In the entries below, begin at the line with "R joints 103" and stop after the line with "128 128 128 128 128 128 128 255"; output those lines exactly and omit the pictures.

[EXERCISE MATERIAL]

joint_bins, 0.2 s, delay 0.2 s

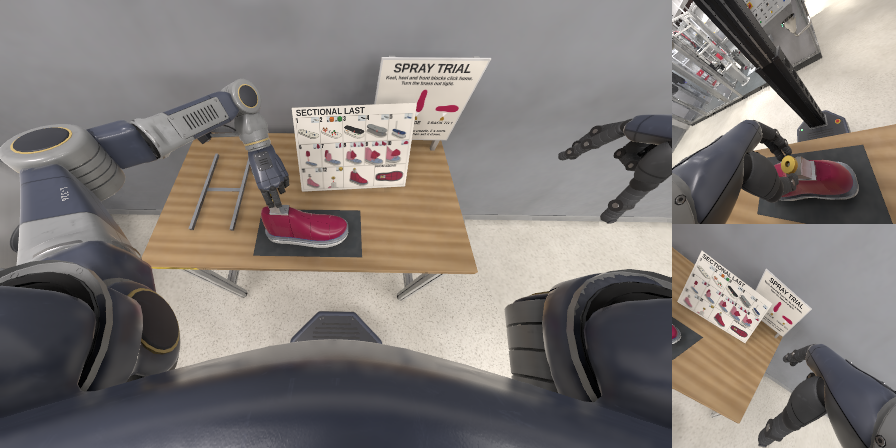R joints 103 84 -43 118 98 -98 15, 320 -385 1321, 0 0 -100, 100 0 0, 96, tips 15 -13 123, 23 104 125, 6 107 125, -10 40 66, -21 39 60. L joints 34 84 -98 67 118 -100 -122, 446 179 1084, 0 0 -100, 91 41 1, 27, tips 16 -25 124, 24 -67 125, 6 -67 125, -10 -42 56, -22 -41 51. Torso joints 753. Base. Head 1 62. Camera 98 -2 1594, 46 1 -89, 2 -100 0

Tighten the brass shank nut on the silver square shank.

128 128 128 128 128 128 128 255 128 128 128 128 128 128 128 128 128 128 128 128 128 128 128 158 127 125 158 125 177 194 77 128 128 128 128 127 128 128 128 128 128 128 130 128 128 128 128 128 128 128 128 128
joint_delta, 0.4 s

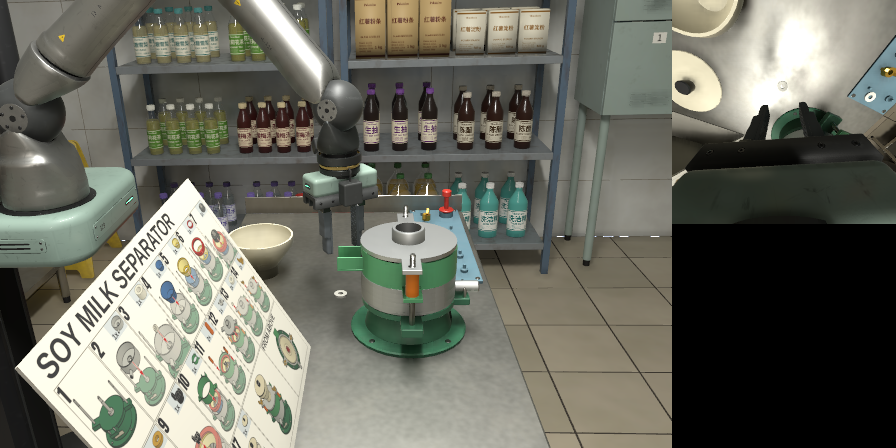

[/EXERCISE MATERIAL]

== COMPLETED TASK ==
R joints 103 84 -43 118 98 -98 15, 320 -385 1321, 0 0 -100, 100 0 0, 96, tips 15 -13 123, 23 104 125, 6 107 125, -10 40 66, -21 39 60. L joints 34 84 -98 67 118 -100 -122, 446 179 1084, 0 0 -100, 91 41 1, 27, tips 16 -25 124, 24 -67 125, 6 -67 125, -10 -42 56, -22 -41 51. Torso joints 753. Base. Head 1 62. Camera 98 -2 1594, 46 1 -89, 2 -100 0

Tighten the brass shank nut on the silver square shank.

128 128 128 128 128 128 128 255 128 128 128 128 128 128 128 128 128 128 128 128 128 128 128 158 127 125 158 125 177 194 77 128 128 128 128 127 128 128 128 128 128 128 130 128 128 128 128 128 128 128 128 128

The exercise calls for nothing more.